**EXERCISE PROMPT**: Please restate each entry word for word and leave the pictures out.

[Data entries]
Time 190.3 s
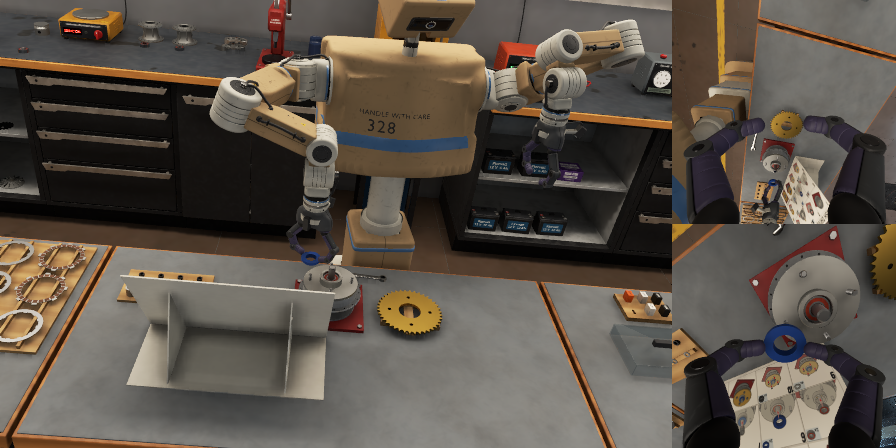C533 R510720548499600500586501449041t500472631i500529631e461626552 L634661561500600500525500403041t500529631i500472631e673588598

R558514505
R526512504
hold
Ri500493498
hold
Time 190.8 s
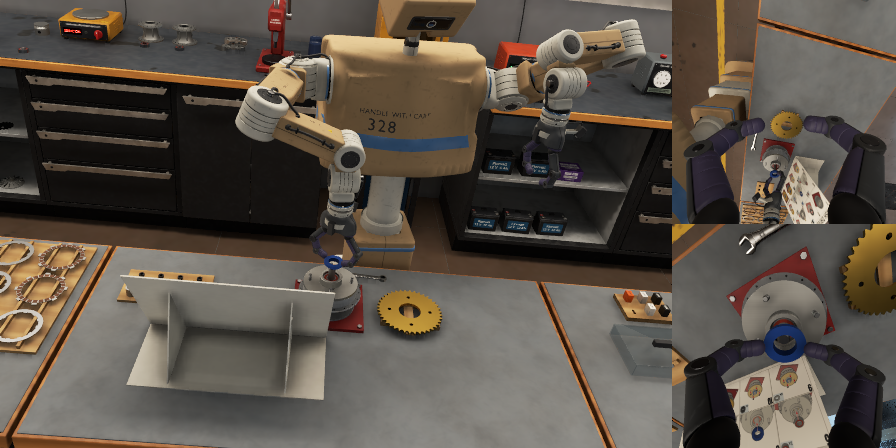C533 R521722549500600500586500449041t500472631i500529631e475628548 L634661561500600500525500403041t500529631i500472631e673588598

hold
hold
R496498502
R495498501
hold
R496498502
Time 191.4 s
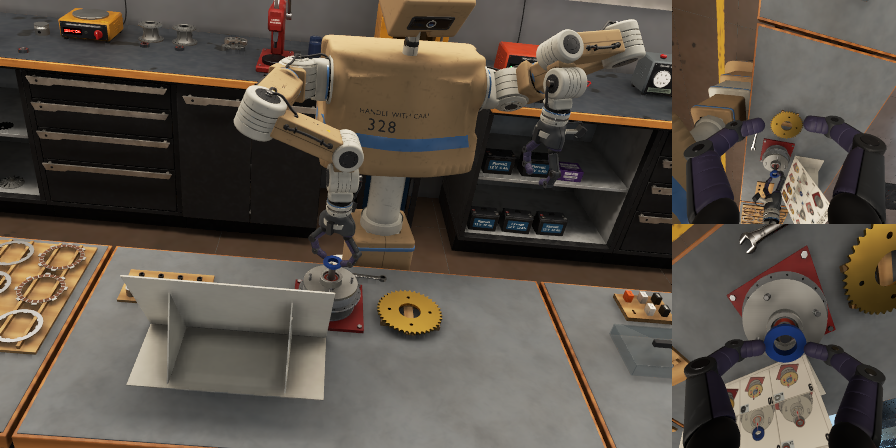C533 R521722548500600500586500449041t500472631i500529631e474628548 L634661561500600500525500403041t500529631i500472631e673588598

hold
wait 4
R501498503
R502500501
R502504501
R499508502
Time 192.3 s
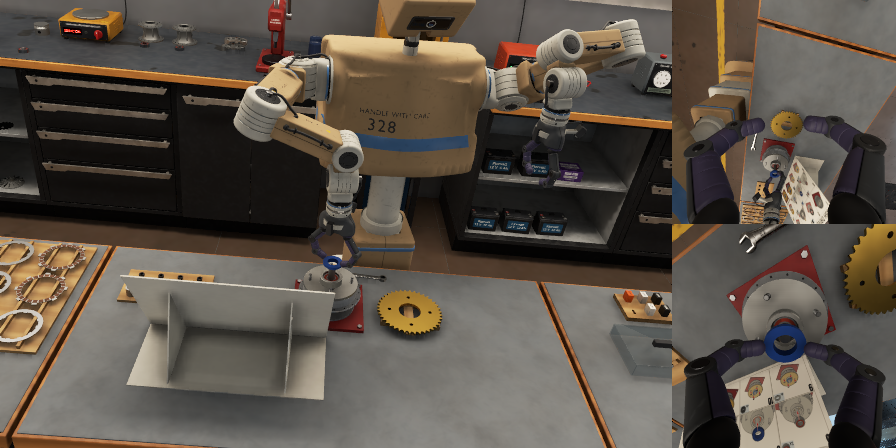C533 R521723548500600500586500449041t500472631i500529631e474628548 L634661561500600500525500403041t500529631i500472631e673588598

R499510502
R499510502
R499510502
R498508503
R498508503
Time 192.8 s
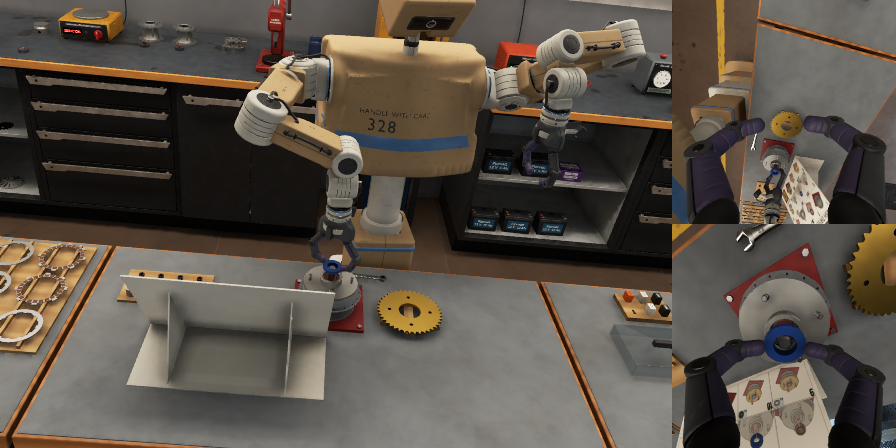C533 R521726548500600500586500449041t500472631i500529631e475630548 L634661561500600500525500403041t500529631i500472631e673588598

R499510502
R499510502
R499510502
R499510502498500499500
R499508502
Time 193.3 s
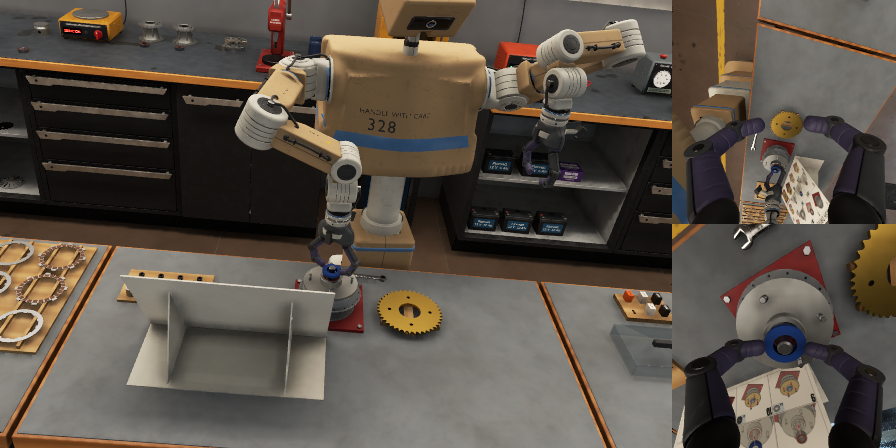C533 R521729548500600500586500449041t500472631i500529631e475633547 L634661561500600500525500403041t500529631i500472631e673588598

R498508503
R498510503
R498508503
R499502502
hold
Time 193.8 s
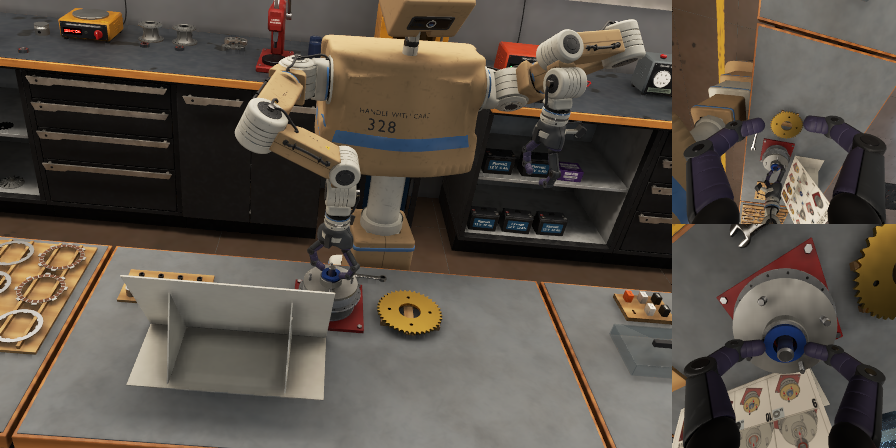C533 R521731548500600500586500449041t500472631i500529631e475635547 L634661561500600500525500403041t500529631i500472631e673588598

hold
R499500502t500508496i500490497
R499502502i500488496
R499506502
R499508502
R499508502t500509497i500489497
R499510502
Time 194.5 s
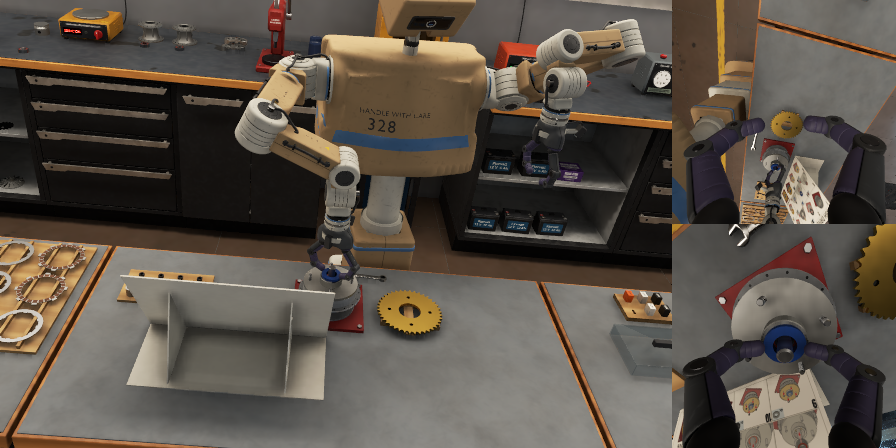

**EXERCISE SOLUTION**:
Time 190.3 s
C533 R510720548499600500586501449041t500472631i500529631e461626552 L634661561500600500525500403041t500529631i500472631e673588598

R558514505
R526512504
hold
Ri500493498
hold
Time 190.8 s
C533 R521722549500600500586500449041t500472631i500529631e475628548 L634661561500600500525500403041t500529631i500472631e673588598

hold
hold
R496498502
R495498501
hold
R496498502
Time 191.4 s
C533 R521722548500600500586500449041t500472631i500529631e474628548 L634661561500600500525500403041t500529631i500472631e673588598

hold
wait 4
R501498503
R502500501
R502504501
R499508502
Time 192.3 s
C533 R521723548500600500586500449041t500472631i500529631e474628548 L634661561500600500525500403041t500529631i500472631e673588598

R499510502
R499510502
R499510502
R498508503
R498508503
Time 192.8 s
C533 R521726548500600500586500449041t500472631i500529631e475630548 L634661561500600500525500403041t500529631i500472631e673588598

R499510502
R499510502
R499510502
R499510502498500499500
R499508502
Time 193.3 s
C533 R521729548500600500586500449041t500472631i500529631e475633547 L634661561500600500525500403041t500529631i500472631e673588598

R498508503
R498510503
R498508503
R499502502
hold
Time 193.8 s
C533 R521731548500600500586500449041t500472631i500529631e475635547 L634661561500600500525500403041t500529631i500472631e673588598

hold
R499500502t500508496i500490497
R499502502i500488496
R499506502
R499508502
R499508502t500509497i500489497
R499510502
Time 194.5 s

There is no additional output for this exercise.